Aurora: Open-Source RL Framework Enables Real-Time Adaptive Speculative Decoding for LLM Inference
Key Takeaways
- ▸Aurora uses reinforcement learning to continuously adapt speculative decoders from live inference traces, solving the stale-model problem that plagues offline-trained drafters
- ▸Achieves 1.25x additional speedup over static speculators and reduces infrastructure costs by eliminating petabyte-scale activation storage pipelines
- ▸Directly optimizes for real-world production speedup rather than lab-focused metrics, accounting for actual kernel behavior, numeric precision, batching, and hardware effects
Summary
MiniMax has released Aurora, an open-source reinforcement learning-based framework that addresses a critical production challenge in large language model inference: keeping speculative decoding systems current as models and traffic patterns evolve. Traditional speculative decoding relies on static, offline-trained draft models that gradually become stale as production verifier models are updated and user traffic patterns shift, leading to degraded performance over time. Aurora solves this by continuously learning from live inference traces and asynchronously updating the speculator without interrupting serving, eliminating the need for expensive offline retraining pipelines and petabyte-scale activation storage.

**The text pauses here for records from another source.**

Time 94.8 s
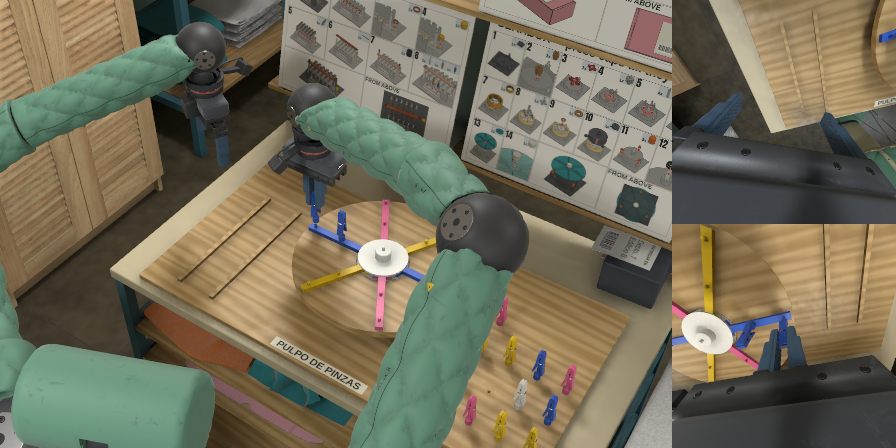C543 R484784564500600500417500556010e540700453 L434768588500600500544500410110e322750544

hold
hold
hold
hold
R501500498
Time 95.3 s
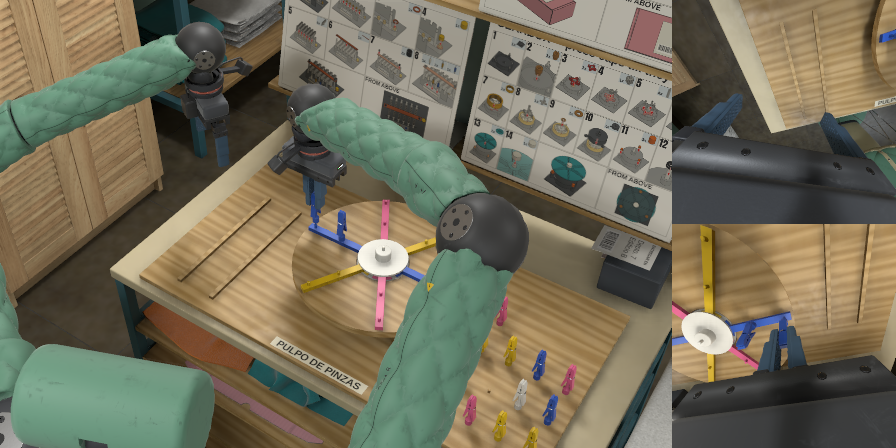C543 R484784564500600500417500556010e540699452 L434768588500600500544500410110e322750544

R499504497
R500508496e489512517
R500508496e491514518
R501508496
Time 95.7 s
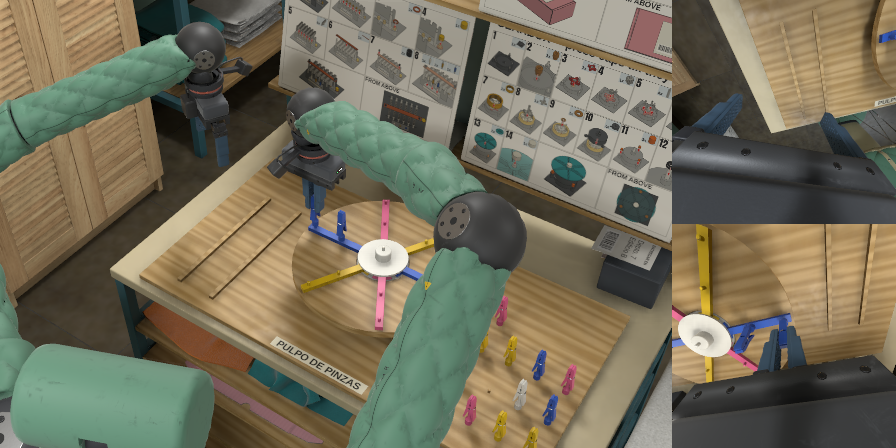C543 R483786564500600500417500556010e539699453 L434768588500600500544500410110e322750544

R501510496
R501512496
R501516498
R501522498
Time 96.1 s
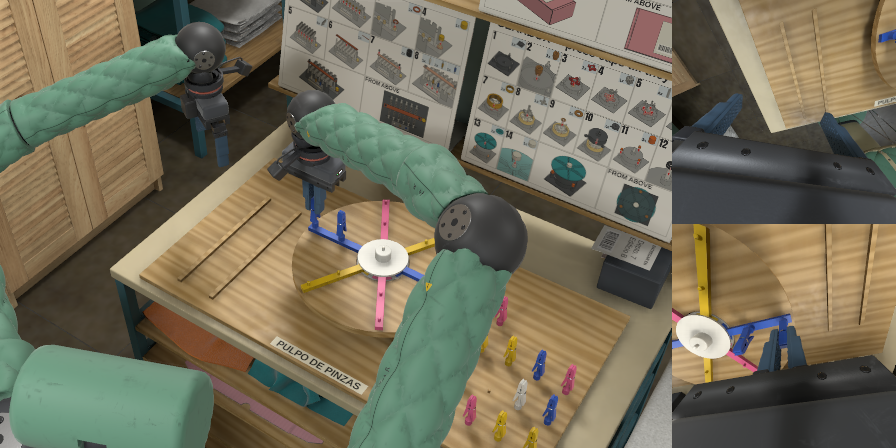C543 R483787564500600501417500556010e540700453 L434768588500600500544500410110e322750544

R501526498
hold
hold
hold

The framework demonstrates significant practical improvements in production settings, achieving an additional 1.25x speedup over well-trained static speculators on widely-used models including Qwen3 and Llama3. Aurora's design is algorithm-agnostic and compatible with future speculator designs, while directly optimizing for real-world speedup rather than proxy metrics like acceptance rate. The system reduces infrastructure costs by eliminating large-scale activation-collection pipelines and supports heterogeneous user demands through its adaptive approach. MiniMax has open-sourced the code with full reproducibility, inviting community contributions to advance the state of efficient LLM inference.
- Algorithm-agnostic framework compatible with diverse speculator designs and heterogeneous user traffic patterns, creating a self-improving flywheel instead of static, one-time setup
Editorial Opinion
Aurora represents a meaningful advancement in making speculative decoding practical for production LLM inference at scale. By closing the loop between serving and training, the framework addresses a real pain point—the constant drift between offline-optimized models and live production conditions. The emphasis on real-world speedup metrics and infrastructure cost reduction, rather than just acceptance rates, reflects hard-won operational wisdom from running LLMs at scale. Open-sourcing this work could accelerate industry-wide adoption of adaptive inference optimization.